If there is one thing about technology about which we can be quite sure (or grimly reluctant to have any doubts), it is that technology is ubiquitous, and that our lives are becoming more and more technological. I am going to suggest something which I hope, in a moment or two, will seem just as obvious and undeniable: namely, that we are seeing at the same time a prodigious vanishing of technology.  It is not so much that artificial lighting, aeroplanes and hearing aids are actually becoming obsolete, as that they are fading into a kind of invisibility in plain sight, in which they seem no longer to count as technology. 

One way of getting at this is to reflect on all the things that we emphatically no longer mean when we use the word technology, because it has come to seem like the very opposite of a word with which in living memory, or mine, it used to be almost synonymous: the word machinery.

This has been accomplished through the replacement of the huge field of instruments and apparatus that have been so defining in human history – pumps, ploughs, carts, cannons, scissors, sewing machines – with one and only one kind of machine: the computer. In the past, different trades and occupations all had their characteristic tools, that so defined the lives of those who used them that they sometimes featured on their tombstones in place of their names. Nowadays every occupation uses the same piece of equipment for everything, even on the battlefield.

Not only does technology refer only to one kind of machine, this machine essentially only has one function, which is to control other machines.

Our technologies are almost all guidance systems, a function introduced in 1948 by Norbert Wiener with the nowadays rather antique word ‘cybernetics’. The workings of this meta-machine are better described as sociotechnical than as technological since its sphere of operation is that of social signs and signals. Even if this new machine can operate kinetically (calling a cab, launching a drone), this is a by-product of its primary function, which is, more and more to ‘order’ things – the second of the two functions of work distinguished by Bertrand Russell: ‘first, altering the position of matter at or near the earth’s surface relatively to other such matter; second, telling other people to do so’. 

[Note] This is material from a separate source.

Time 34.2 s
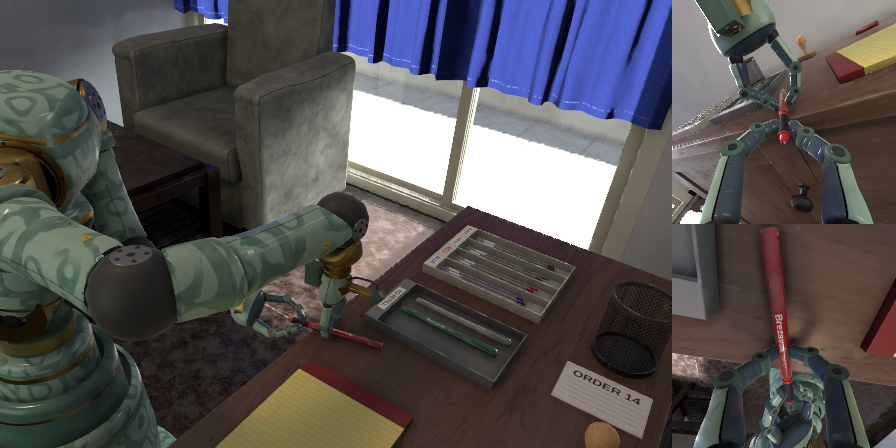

This means that the world we think of as crammed with technology is equally well understood as a world from which machines are inexorably retreating or survive only as skeuomorphic ghosts within software visualisations. They are increasingly charming or puzzling souvenirs, in the condition that the late broadcaster, Terry Wogan attributed to his friend Barry Cryer at a dinner in his honour: ‘forgotten, but not gone’.

This accounts for the strange, lingering affection for obsolete machines – tape recorders, thimbles, pencil sharpeners, and (the object of my own personal veneration) gimlets.

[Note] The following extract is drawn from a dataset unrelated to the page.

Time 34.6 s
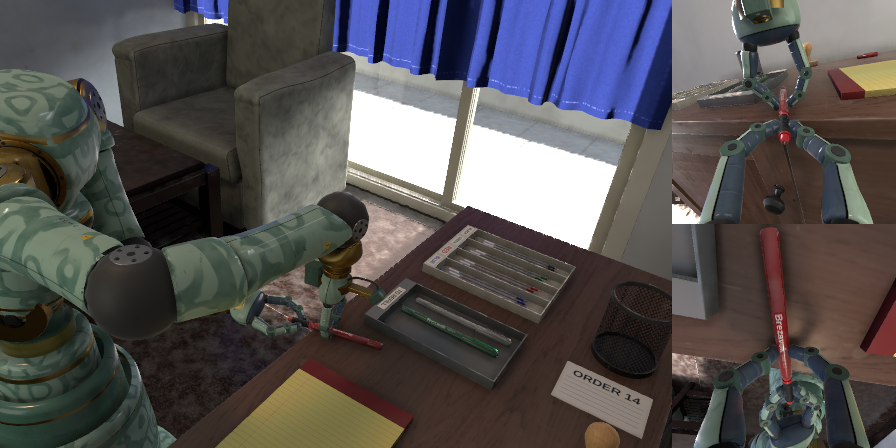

Not only is ubiquity of technology in fact simultaneous with a vast extinction event, there has actually been an extraordinary stalling of technological development - compared to 1829 for example - when King’s College, London was founded along with the invention of corrugated iron, Braille and the victory of Stephenson’s Rocket in a steam locomotive race. 

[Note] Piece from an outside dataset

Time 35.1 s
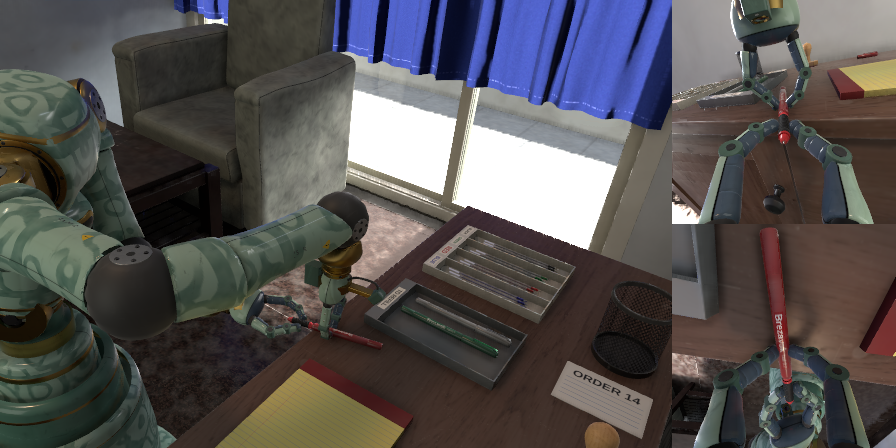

The moon landing I watched as a young boy on 21st July 1969 was universally imagined to be the beginning of the age of space exploration, but turned out to be the beginning of a moratorium that has lasted decades. The last supersonic passenger plane flew before most new undergraduates were born, while the Boeing 747, which first flew in 1969, will be in service for many years yet.

It is surpassingly strange that our lives seem so governed by what we blithely call ‘tech companies’, which scarcely have anything at all to do with the development of new technologies, rather the speeding up of existing systems like the text message first developed in 1984, or the piggybacking by companies such as Uber on GPS tracking developed in the 1970s. 

To think about living well with technology, as we aim to in the Digital Futures Institute, must be to think about the kinds of living we are going to have to learn to make in the absence, or the spectral copresence, of all these vanishing machines, and, more importantly still, the skills, knacks and capacities we once developed in consort with them. 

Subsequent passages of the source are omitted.